Doch ob das unter hohem Chemikalieneinsatz in Deutschland gewonnen werden muss, bezweifeln Energieexperten. Der Weltmarkt für Gas funktioniere, die Versorgung sei gesichert, argumentierte bei der Landtagsanhörung etwa Marc Bettzüge vom Energiewirtschaftlichen Institut der Universität Köln.
Der Geologe Thomas Siepelmeyer warnte vor undichten Bohrungen wie bei der Explosion der Ölplattform "Deepwater Horizon" im Golf von Mexiko: "Beton und Stahl altern". Und Christa Stiller-Ludwig mahnte für die Wasserbehörden, trotz hoher Verdünnung der Frack-Chemikalien sei eine Verseuchung des Trinkwassers möglich: "Eine Wassergefährdungsklasse Null gibt es nicht." Vertreter des Geologischen Dienstes hielten wie die Mineralölindustrie dagegen: Die Frackflüssigkeit sei durch dicke Tonschichten vom Grundwasser abgeschirmt.
Mehr als zehn Bürgerinitiativen
Aufgeschreckt durch die Gründung von mehr als zehn Bürgerinitiativen reagieren viele Politiker dennoch skeptisch. Die Konzerne sollten doch eine Frack-Methode ohne Chemikalieneinsatz erfinden, fordert nicht nur der CDU-Abgeordnete Hendrik Wüst, in dessen Wahlkreis im Münsterland der Widerstand besonders groß ist.
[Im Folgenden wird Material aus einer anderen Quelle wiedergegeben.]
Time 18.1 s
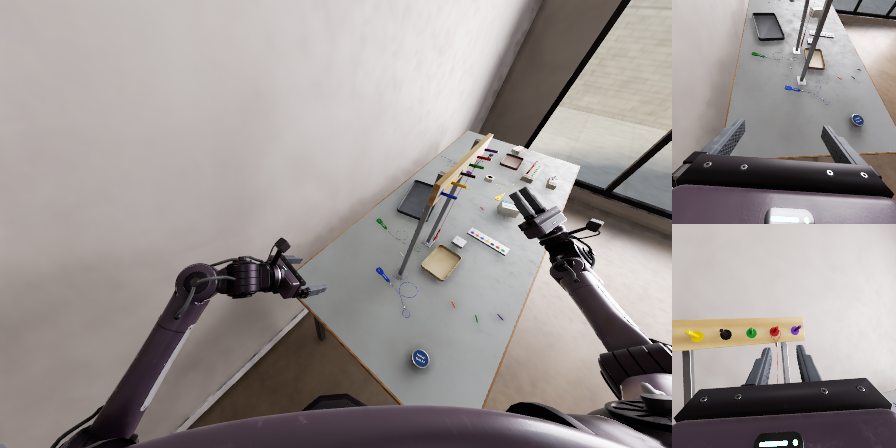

Auch die Linke lehnt die unkonventionelle Erdgassuche kategorisch ab. Der grüne NRW-Umweltminister Johannes Remmel will im Juli ein Gutachten vergeben, das die Gefahren des Frackings untersuchen soll. Und selbst ein Sprecher von SPD-Wirtschaftsminister Harry Voigtsberger bekräftigt: "Probebohrungen werden erst genehmigt, wenn uns die Ergebnisse dieses Gutachtens vorliegen."